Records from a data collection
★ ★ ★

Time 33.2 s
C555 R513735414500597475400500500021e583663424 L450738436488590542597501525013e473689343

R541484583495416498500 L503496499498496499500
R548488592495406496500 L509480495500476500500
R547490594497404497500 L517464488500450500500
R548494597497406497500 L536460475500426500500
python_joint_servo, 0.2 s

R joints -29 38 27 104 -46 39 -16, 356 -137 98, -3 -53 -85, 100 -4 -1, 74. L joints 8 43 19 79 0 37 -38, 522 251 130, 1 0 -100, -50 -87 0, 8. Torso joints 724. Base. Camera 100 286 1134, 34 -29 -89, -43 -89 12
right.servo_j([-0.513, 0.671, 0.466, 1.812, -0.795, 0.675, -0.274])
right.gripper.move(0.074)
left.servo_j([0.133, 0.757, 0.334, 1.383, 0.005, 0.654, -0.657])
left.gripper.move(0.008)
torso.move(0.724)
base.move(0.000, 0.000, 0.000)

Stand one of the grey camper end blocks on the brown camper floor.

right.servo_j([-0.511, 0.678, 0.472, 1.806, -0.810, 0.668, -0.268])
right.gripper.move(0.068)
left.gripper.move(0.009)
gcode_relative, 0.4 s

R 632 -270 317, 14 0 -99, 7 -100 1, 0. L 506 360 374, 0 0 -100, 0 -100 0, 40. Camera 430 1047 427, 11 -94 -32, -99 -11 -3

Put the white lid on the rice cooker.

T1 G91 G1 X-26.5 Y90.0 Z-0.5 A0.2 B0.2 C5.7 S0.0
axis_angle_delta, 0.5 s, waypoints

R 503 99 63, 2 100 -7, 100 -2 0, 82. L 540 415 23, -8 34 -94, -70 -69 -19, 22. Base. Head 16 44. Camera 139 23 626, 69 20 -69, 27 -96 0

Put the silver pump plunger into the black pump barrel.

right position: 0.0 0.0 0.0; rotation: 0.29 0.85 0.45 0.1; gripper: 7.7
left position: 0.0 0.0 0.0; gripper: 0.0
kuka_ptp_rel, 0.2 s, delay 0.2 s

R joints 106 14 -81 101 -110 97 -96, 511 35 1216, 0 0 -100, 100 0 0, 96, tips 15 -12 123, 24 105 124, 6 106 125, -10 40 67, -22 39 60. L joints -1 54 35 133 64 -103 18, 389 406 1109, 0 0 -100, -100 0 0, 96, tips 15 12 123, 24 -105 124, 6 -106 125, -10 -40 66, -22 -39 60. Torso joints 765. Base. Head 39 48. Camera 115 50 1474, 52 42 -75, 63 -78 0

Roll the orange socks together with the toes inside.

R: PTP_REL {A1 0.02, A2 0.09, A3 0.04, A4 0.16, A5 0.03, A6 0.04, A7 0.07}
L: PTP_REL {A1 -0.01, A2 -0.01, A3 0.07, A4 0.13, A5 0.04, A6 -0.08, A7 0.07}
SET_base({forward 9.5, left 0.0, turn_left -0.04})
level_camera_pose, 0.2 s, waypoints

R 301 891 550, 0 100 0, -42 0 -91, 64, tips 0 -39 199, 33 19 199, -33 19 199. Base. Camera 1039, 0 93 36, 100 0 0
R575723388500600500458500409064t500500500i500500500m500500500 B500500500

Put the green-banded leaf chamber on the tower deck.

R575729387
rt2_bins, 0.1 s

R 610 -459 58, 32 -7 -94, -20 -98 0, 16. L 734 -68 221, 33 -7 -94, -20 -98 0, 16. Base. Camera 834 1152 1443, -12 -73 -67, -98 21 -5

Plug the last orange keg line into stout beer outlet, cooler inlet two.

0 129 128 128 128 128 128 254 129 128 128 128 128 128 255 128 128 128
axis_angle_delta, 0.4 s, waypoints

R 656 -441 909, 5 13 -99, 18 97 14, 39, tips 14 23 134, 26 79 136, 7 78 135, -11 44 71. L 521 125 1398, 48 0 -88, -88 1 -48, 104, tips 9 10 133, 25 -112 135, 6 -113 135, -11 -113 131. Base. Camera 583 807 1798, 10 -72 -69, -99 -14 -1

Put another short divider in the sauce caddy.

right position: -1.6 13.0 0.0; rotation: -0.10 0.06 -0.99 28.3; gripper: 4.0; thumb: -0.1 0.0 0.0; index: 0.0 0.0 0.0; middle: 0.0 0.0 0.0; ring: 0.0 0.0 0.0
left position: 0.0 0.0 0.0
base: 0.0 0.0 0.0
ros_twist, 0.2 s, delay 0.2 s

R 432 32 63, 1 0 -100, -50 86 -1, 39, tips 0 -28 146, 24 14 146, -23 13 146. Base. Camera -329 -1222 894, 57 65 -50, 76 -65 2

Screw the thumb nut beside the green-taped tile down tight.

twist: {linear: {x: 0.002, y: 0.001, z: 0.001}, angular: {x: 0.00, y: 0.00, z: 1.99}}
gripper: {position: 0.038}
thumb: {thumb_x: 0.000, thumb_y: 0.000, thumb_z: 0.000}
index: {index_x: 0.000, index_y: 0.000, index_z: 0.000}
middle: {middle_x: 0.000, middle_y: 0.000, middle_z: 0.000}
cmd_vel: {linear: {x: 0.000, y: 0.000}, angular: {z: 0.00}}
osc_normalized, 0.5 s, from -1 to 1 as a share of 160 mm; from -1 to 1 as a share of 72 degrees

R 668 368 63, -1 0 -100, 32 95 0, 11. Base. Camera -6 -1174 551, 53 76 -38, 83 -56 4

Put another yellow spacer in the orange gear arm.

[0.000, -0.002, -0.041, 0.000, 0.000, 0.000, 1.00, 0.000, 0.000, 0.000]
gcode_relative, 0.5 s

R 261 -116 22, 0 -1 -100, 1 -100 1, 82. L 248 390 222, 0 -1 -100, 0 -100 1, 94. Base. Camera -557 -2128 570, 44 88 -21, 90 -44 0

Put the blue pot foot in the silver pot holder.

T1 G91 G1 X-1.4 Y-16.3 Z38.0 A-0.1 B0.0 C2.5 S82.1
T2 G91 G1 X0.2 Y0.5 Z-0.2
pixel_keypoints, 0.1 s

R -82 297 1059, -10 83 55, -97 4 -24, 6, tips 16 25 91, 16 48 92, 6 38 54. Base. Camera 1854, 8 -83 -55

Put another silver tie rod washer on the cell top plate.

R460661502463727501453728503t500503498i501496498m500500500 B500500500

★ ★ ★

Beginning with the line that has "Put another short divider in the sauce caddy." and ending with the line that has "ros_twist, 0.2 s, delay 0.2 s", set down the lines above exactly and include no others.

Put another short divider in the sauce caddy.

right position: -1.6 13.0 0.0; rotation: -0.10 0.06 -0.99 28.3; gripper: 4.0; thumb: -0.1 0.0 0.0; index: 0.0 0.0 0.0; middle: 0.0 0.0 0.0; ring: 0.0 0.0 0.0
left position: 0.0 0.0 0.0
base: 0.0 0.0 0.0
ros_twist, 0.2 s, delay 0.2 s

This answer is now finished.